Потому что когда-то наступят потоп и «потом»,
но просвистанный светом – всеобщей печали не тронет,
и в разверзнутых хлябях найдёт сбережённый затон,
и к созданьям Господним по-братски протянет ладони.


На первом языке

Язык оказался смесью
вечно-зелёного шелеста с лепетом вечно-синих
волн...
И. Бродский


Заговорить Божественным наречьем,
на языке бледно-зелёных волн.
Всем диалектам мира он предтеча,
грамматикам – незыблемый закон.

На смеси пенья, шёпота и света,
вкрапления травы не избежав.
Он сам себе был первым из поэтов
в единственной из сущих там держав.

А ультразвуки лишь потом возникли,
и писк, и рёв, и стон, и щебет, и...
Слагался алфавит для первой Книги
пока не в Духе. Только на крови.

Уже он был страданьями оплачен,
уже был куплен тёмною бедой.
Но и сейчас для нас так много значит
беседа моря с первою звездой.


Знаешь, няня

Знаешь, няня, ведь и Пушкину, бывало,
так взгрустнётся – мол, потомки не читают, –
что мороза он откинет покрывало,
крепкий градус «минус сорок» обретая.

Знаешь, няня, не в твоей тут кружке дело,
а в поэзии, настоянной на спирте:
слово Пушкино и пенилось, и пело, –
так сердечно вы с подружкой говорите.

Знаешь, няня, нынче модно отчего-то
стало гадости о гении прохрюкать.
Знал бы Пушкин, что не в масть его работа,
благодарен был бы хряку за науку.

Знаешь, няня, а давай пошлём в болото
и потомков, и писателей из хряков!
Был бы Пушкин в наших душах! А под сводом
нашей жизни приспособимся мы всяко.


«Вновь из старых учебников...»

* * *
Вновь из старых учебников эти полотна встают –
репродукции в памяти лучших картин Васнецова,
где сияет нам сказка и красок сверкает салют
и поистине дух образцовый.

Понимаю вполне, что налёт романтичности в них,
что былин идиллических так схематичны герои,
что история здесь заколдована, выверен миг
по волшебному курсу, в фольклорную рамочку встроен.
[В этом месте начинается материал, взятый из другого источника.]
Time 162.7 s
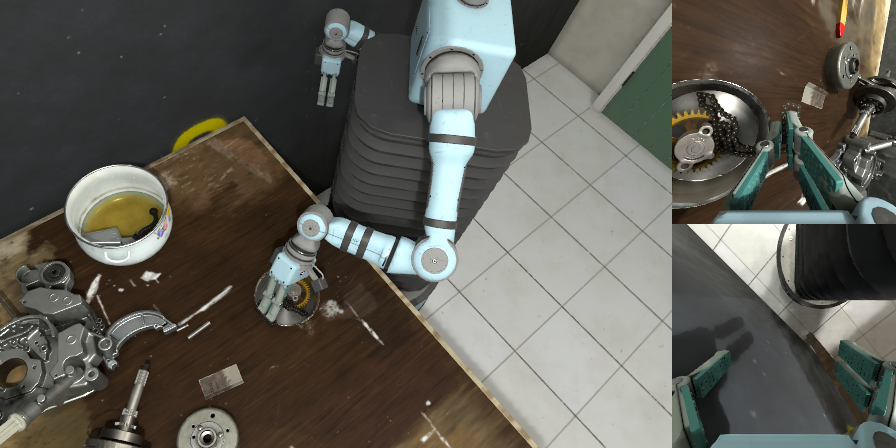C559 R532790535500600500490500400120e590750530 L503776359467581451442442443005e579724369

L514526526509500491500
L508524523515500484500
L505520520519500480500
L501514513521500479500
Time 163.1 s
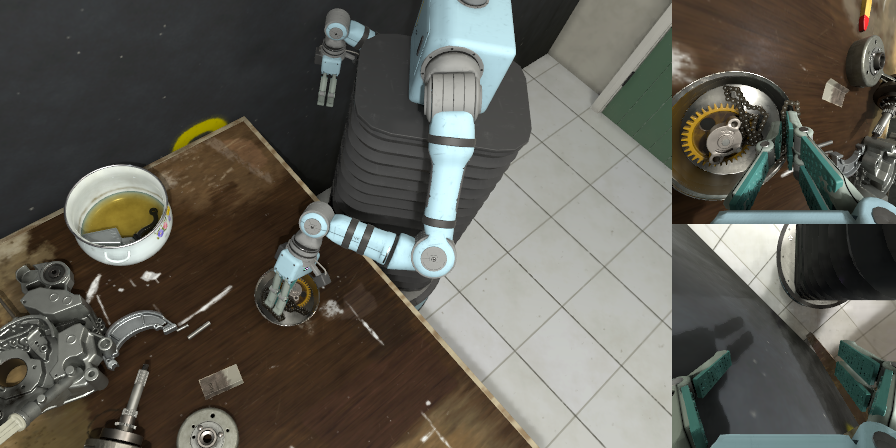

Но смотрю я во многом и сейчас в этот миф на холсте
своим прежним, влюблённым и детским, не умственным взглядом,
и могучие витязи – сердцу действительно те,
настоящего, древнего лада.

На побоищах славных, чьи усыпаны травы костьми,
где червонны щиты и стервятник над кудрями виснет,
мой остался восторг, и тот витязь – мой первый кумир,
из возможностей трёх выбирающий пагубу истины.
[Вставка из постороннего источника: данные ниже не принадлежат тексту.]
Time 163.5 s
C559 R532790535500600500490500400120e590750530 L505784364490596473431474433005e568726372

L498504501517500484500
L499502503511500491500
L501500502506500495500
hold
Всё мне кажется, сила прапрадедов, их идеал
обязательно вселится в мальчиков русских, поскольку
где-то в чаще души щит их веры по-прежнему ал
и для милой своей оседлать они могут хоть волка.


"А Тот, сокрытый в фиолете..."

* * *
А Тот, сокрытый в фиолете,
Кто искру Божью раздавал,
что Он имеет на примете,
когда взметнёт девятый вал,

любовь вдруг нА душу обрушит,
вдохнёт всеведенье в строку,
и захлестнёт листвою кружев,
и закружит вас на бегу?

Иль озорство Его исконной,
кипучей хлынуло волной?
Иль Он бежит судьбины сонной
и тёмной, вяленой, хмельной?

Или Он Сам влюблён и весел,
и потому, и потому
пригоден мир Ему для песен,
для ветра надобен Ему?


Сумерки синевы

Это только прилив городской листвы,
это только сумерки произношенья…
Дмитрий Бураго


Это только прилив городской листвы,
это только сумерки произношенья –
и уйти в их сень, и отдаться мгновенью
искусительней терпкого слова «Вы»,
упоительно-гордого слова «Вы»,
из хурмы и прополиса слова «Вы»,
подчиненного вольному уст движенью.

Это только прелюдия, а не романс,
это только финики, а не арника.
Иногда совершенней – отдаться мигу,
чем копить по крупиночкам кашицу фраз
в глубине глотка, за полслова от крика.

И какое такое, скажите, «Вы»,
если просто лето и Вам семнадцать…
Бесконечного «ты» Вам не надо бояться!
Это даже божественно – Вам семнадцать
за три слова от сумерек синевы…
прослушать mp3 на СТИХИРА.РФ


      "Он зримо стоит..."

      * * *

      И вот я стою и деревья на мне как рубаха.
      Ольга Седакова (Москва)



      Он зримо стоит. И деревья на Нем – как рубаха,
      и звезд самоцветы Им вверчены в посох дороги.
      Но нет почему-то приличной постыдности страха,
      а есть только ночь, разломившая мысли о Боге

      на бисер метафор, и Сам Он, пронзительно ясный,
      как ясен рассвет для заката, успевшего выжить.
      И взгляд не замедлил заметить, что Сущий наш – разный,
      а мы о Нем судим, как в быте потопшие мыши.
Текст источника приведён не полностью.